The main objective of this study was to investigate the relation between the variation of the parameters of stimulation (rate, pulse width, voltage) and the clinical effectiveness of deep brain stimulation of the STN in patients with Parkinson's disease, to identify the pattern of stimulation capable of determining the best therapeutic window (the higher difference between the threshold for the clinical effectiveness and for the onset of side effects). For this purpose it was necessary to evaluate a constant clinical effect suitable for analysing the relation between the parameters of STN stimulation. In addition, this study may provide information about the mechanism of action of deep brain stimulation.
Patients and methods
Ten patients with advanced Parkinson's disease were examined after the bilateral implant of a quadripolar electrode in the STN (DBS-3389, Medtronic, Minneapolis, MN, USA). The implant was placed using a system of fusion of the CT and MRI images (Stereoplan, Radionics, USA) to detect the position of the STN in relation to the mid-commisural point; in addition, intraoperative neuronal electrical activity recording and macrostimulation were performed. Patients had been operated on at least 3 months before the study to avoid the interference of a surgical microlesive effect in the evaluation of deep brain stimulation.
Characteristics of the patients are shown in table 1. The mean age of the patients, four women and six men, was 62.3 years (range 51–70 years); the duration of the disease was 15.9 years, with an average duration of levodopa therapy of 14.6 years.

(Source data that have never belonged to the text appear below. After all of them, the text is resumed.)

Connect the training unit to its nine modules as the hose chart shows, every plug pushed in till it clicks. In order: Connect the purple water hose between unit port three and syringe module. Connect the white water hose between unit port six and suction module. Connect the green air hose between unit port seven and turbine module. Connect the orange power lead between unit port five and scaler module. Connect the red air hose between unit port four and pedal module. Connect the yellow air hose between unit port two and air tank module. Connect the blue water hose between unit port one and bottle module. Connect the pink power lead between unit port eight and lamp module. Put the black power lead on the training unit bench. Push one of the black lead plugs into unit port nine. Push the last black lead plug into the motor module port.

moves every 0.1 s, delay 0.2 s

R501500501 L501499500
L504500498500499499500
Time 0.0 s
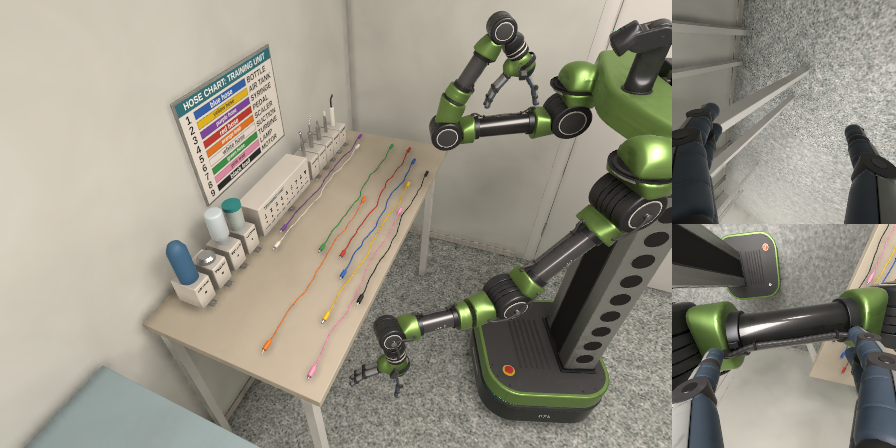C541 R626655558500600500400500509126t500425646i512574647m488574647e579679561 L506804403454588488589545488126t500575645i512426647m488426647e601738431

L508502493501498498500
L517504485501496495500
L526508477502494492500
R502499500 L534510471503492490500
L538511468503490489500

The average daily dosage of levodopa in the presurgical period was 956.2 mg/day. The average Hoehn and Yahr stage was 2.5 in the on phase and 4.0 in the off phase. In the preoperative period patients were evaluated with the unified Parkinson's disease rating scale (UPDRS): the average score in the UPDRS part III (motor evaluation) was 19.1 in the on condition and 56.4 in the off condition. All patients gave their informed consent to the study.
To assess the clinical effectiveness of the stimulation we tested subjectively the wrist rigidity contralateral to the stimulated side. We considered the disappearance of wrist rigidity with the patient resting as the clinical constant effect to obtain (required clinical effect, RCE).

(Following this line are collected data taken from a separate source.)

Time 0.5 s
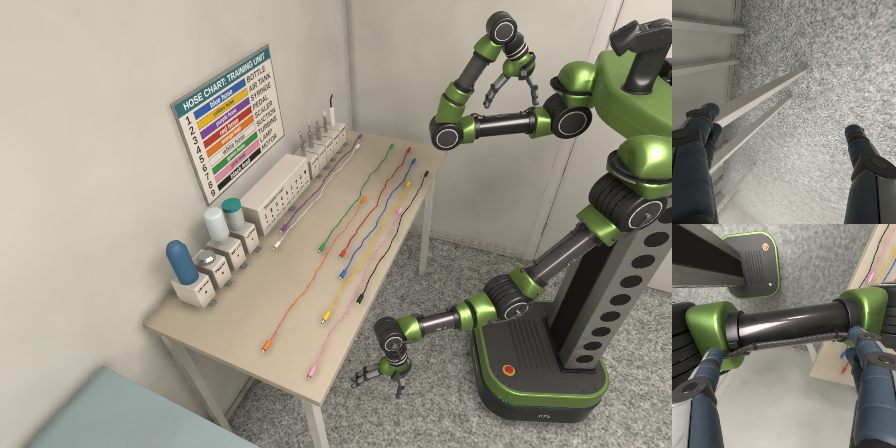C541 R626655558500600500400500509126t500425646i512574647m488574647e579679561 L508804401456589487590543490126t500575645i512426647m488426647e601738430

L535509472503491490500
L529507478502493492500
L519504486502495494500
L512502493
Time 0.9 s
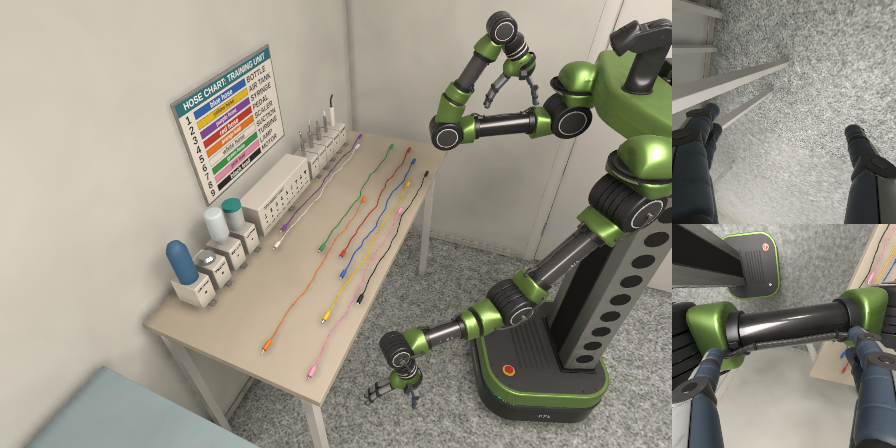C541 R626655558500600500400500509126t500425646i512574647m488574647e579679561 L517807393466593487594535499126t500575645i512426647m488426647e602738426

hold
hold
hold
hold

Each patient was examined at one side only, generally the most compromised one, because of the time necessary for the execution of the study. For the test, we used the contact of the quadripolar electrode previously identified as the most effective in the control of parkinsonian symptoms, with a monopolar cathodic configuration for the stimulation (contact of the electrode=cathode; pulse generator=anode).
At least 12 hours before the beginning of the study all antiparkinsonian drugs were stopped, and the patient continued to be bilaterally stimulated. Both of the pulse generators were deactivated 1 hour before the beginning of the test, to avoid a possible after effect of the stimulation; then we tested the patients in the absence of stimulation to define the baseline condition of wrist rigidity, and of upper limb akinesia and rest tremor (UPDRS part III: items 22, 23-24-25; 20). During the whole study the pulse generator of the examined side remained off, to avoid the overlapping of a clinical effect related to omolateral STN stimulation, and the patients lay comfortably on a bed during the examination.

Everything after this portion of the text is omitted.